Pero el escritor es, en general, indiferente a la identificación que el lector paranoico hará con su obra de aquí a cien o dos mil años. Escribe sobre su tema lo mejor que sabe y después, tal vez, reza para que su libro sobreviva milagrosamente y salve alguna que otra distancia espacio-temporal.
Cyril Connolly escribió “Enemigos de la promesa” como si se enfrentara a un reto: quería que su libro, un ensayo sobre el estilo literario y el tiempo, aguantase una década, lo cual no es pedir mucho, pues los ciclos del gusto hegemónico son algo más largos. Pero Connolly, fundador de la revista Horizon, escribía en 1938 con la certeza de asistir al cambio generacional en la escritura que la Segunda Guerra Mundial habría de precipitar más tarde, y analizó en este libro el origen y las características del estilo “vernáculo”, destinado a suceder al “mandarín”, así como los principales peligros que acechaban al escritor de entonces y la transformación social del momento.
La revista Horizon, como un faro, sobrevivió a la guerra, pero el estilo “mandarín”, que provenía de una tradición culta y que había encontrado en el grupo de Bloomsbury a sus abanderados, se debilitó.
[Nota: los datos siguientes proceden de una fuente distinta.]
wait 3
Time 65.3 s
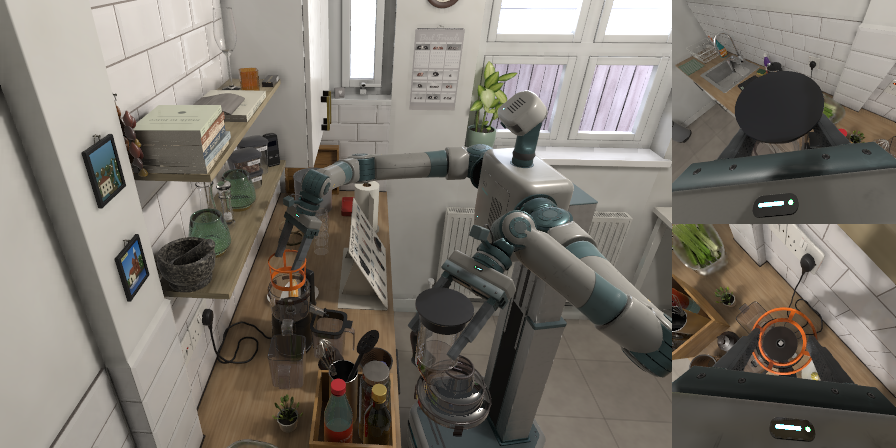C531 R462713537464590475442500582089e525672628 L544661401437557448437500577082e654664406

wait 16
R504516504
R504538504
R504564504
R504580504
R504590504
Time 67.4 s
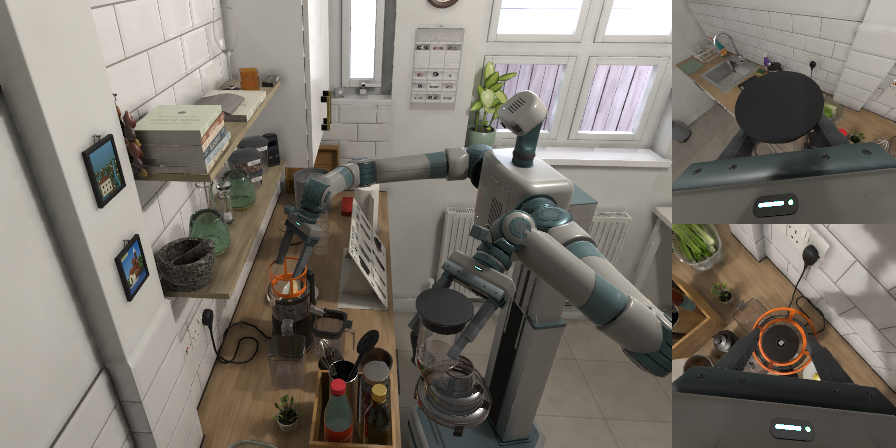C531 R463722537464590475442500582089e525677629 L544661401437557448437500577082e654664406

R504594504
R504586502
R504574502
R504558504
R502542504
La publicación de “Retorno a Brideshead” en 1945 es un hito funerario: la novela, snob, hinchada, lírica e inmóvil, gustó a todos los que supieron ver en ella la idealización temática y estilística de una era muerta, pero nada más. Tenía, como escribió Elizabeth Bowen, “el brillo del pasado, o más bien el brillo que nuestros sentimientos imponen al pasado”. Pero la propia Bowen, mandarina hasta los huesos cuando había tocado serlo, se lanzó a hacer novelas experimentales que pudieran dar cabida a un mundo fragmentado y sin norte, y la generación de posguerra resultó estar más cerca de D.H. Lawrence que de Edith Sitwell. Forster lo resumió en “Dos brindis por la democracia”: “Ha supuesto la destrucción del feudalismo y de las relaciones basadas en la tierra, ha supuesto la transferencia de poder del aristócrata al burócrata y del jefe al perito. Tal vez suponga la democracia, pero no todavía”.
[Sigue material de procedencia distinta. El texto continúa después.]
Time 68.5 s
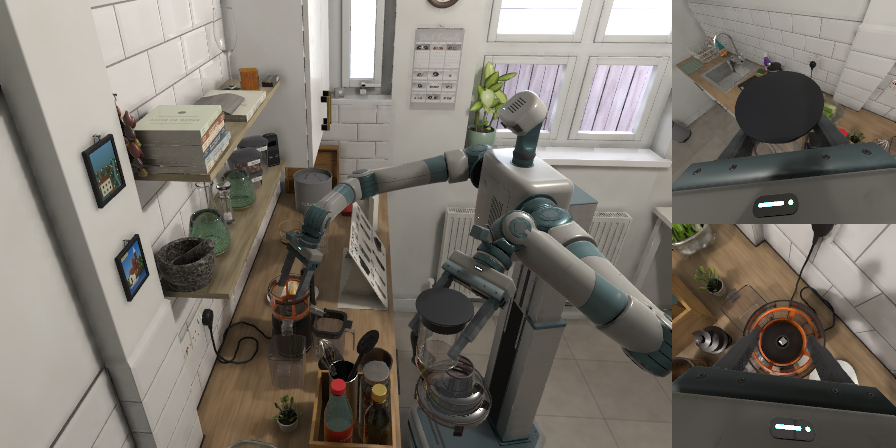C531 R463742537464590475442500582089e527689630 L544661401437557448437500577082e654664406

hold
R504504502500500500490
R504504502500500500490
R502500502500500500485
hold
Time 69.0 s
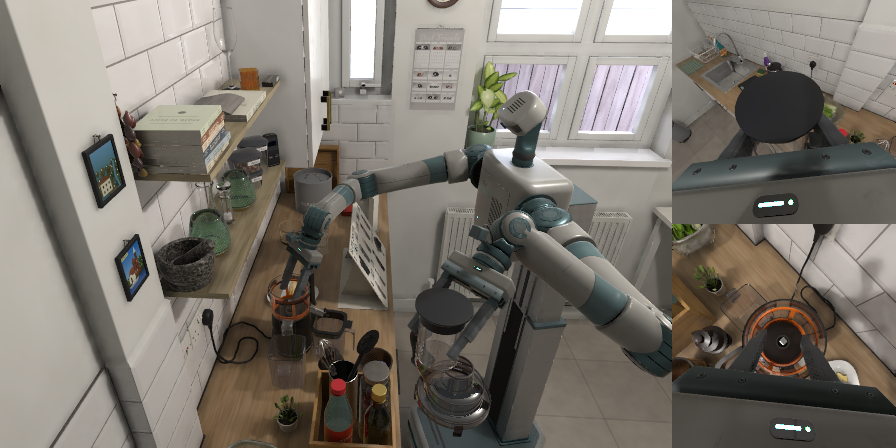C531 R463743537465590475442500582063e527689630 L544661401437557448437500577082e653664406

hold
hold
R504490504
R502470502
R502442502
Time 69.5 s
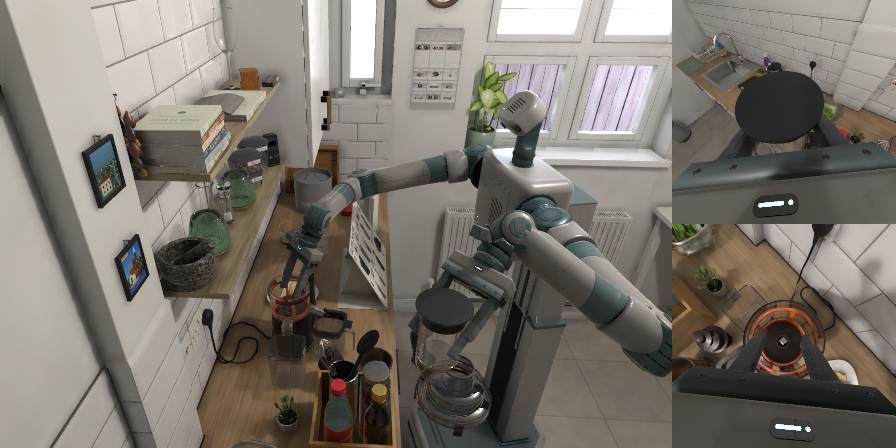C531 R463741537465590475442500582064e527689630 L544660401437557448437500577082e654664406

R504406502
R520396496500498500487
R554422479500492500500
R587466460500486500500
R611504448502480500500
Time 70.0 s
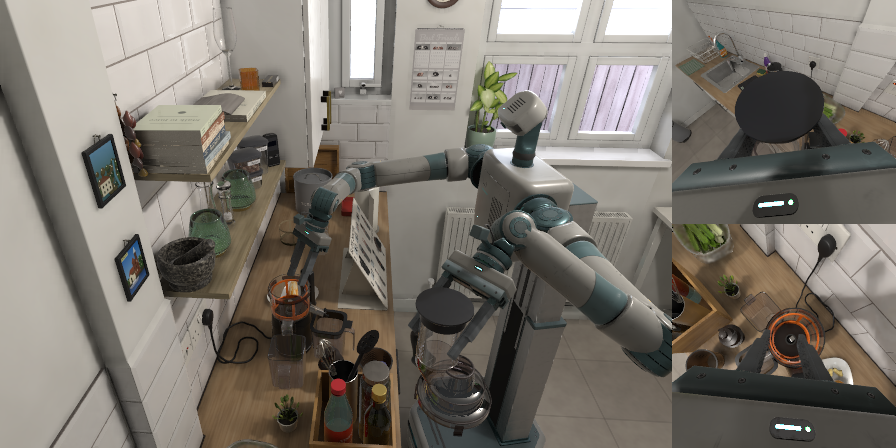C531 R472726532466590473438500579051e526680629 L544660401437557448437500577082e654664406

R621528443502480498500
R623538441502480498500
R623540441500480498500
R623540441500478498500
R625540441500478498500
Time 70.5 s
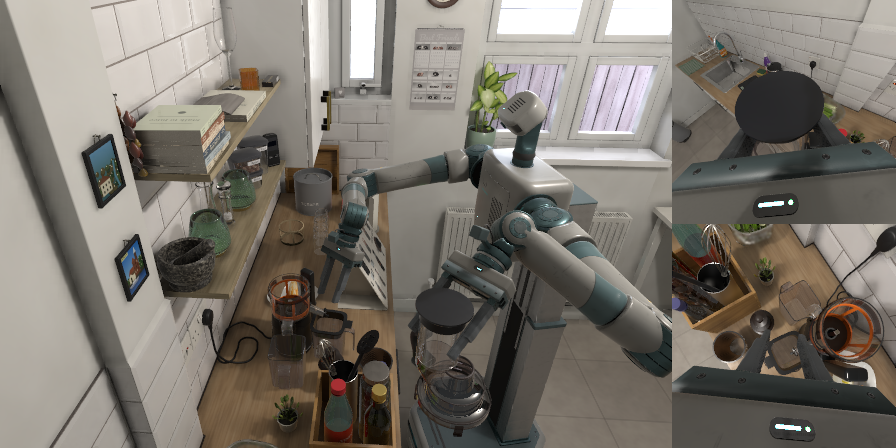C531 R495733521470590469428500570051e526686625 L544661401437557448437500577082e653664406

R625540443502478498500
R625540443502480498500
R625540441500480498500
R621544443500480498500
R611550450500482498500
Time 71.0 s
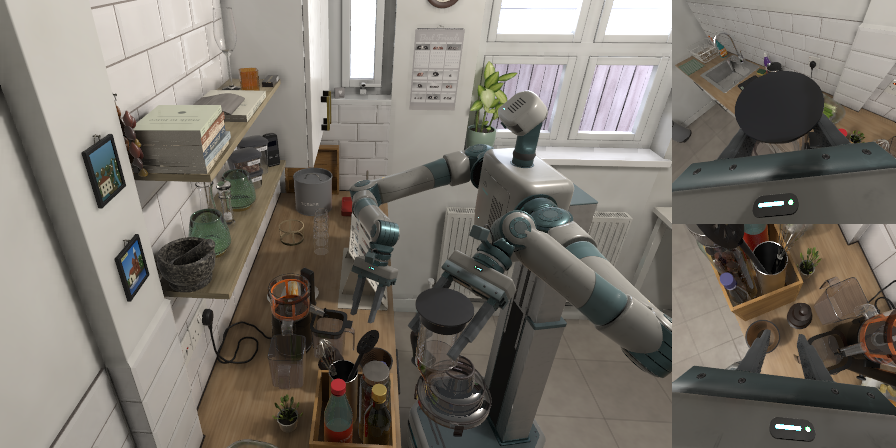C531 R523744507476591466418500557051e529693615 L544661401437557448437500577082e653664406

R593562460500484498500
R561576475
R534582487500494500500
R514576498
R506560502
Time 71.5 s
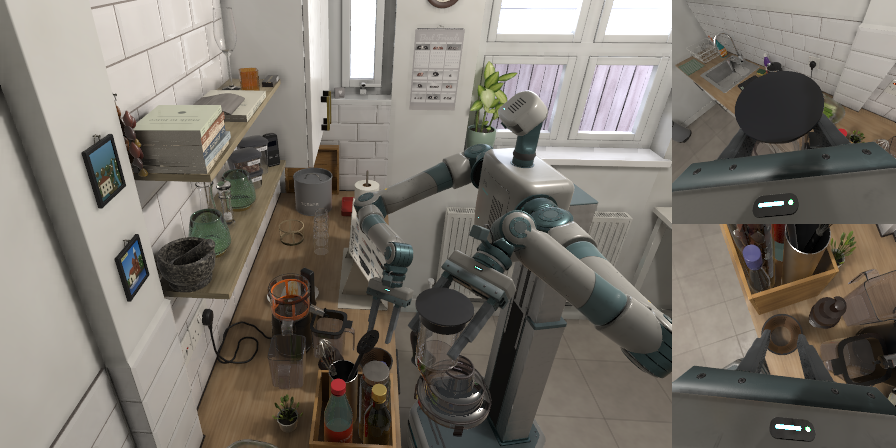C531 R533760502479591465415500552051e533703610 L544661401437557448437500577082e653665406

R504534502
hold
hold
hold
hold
Pero el lector, acostumbrado a intentar destilar una moraleja de todo lo que cae en sus manos, tal vez quiera ver en las palabras de Connolly la lección eterna de un maestro, la gran verdad, lo indiscutible, y tal vez corra el riesgo de adulterar el análisis al intentar superponerlo a unas coordenadas literarias distintas: al aquí y al ahora. Pues el libro está vivo y chisporretea de ingenio, pero sus conclusiones no hablan de nosotros.
Reconocer que un libro está anclado en su tiempo no le merma mérito, y es posible que ésta sea la primera asunción necesaria para empezar a comprender el sentido profundo de algunas obras del pasado: que es el lector quien debe salvar la distancia temporal y cultural que lo separan del texto, no al revés.
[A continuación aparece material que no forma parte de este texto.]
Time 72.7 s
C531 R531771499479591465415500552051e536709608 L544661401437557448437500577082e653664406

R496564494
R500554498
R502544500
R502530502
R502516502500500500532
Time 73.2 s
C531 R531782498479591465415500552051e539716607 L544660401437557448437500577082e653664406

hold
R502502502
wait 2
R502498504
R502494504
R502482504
Connolly no escribe para nosotros y Ana Karenina se tira delante del tren con o sin nuestro permiso. Cuando Connolly habla de la religión o la adormidera como vías de escape para los escritores, o sobre las trampas del éxito, el talento o la sociedad, la salud o el fracaso, se refiere a un mundo extinguido. Nuestra sociedad, como nuestra literatura, es otra. No hay aquí un fenómeno artístico semejante a la alternancia de corrientes mandarinas y vernáculas, Defoe no es Quevedo ni Baroja hace por la prosa castellana lo que el cardenal Newman por la inglesa; y si un escritor actual se deja convencer por Connolly en sus opiniones sobre la sátira o el dandismo, tal vez deba pensar que ha sido hechizado más por la buena prosa que por el juicio infalible. Pues tal es el efecto de la escritura de primera: que siempre parece tener razón.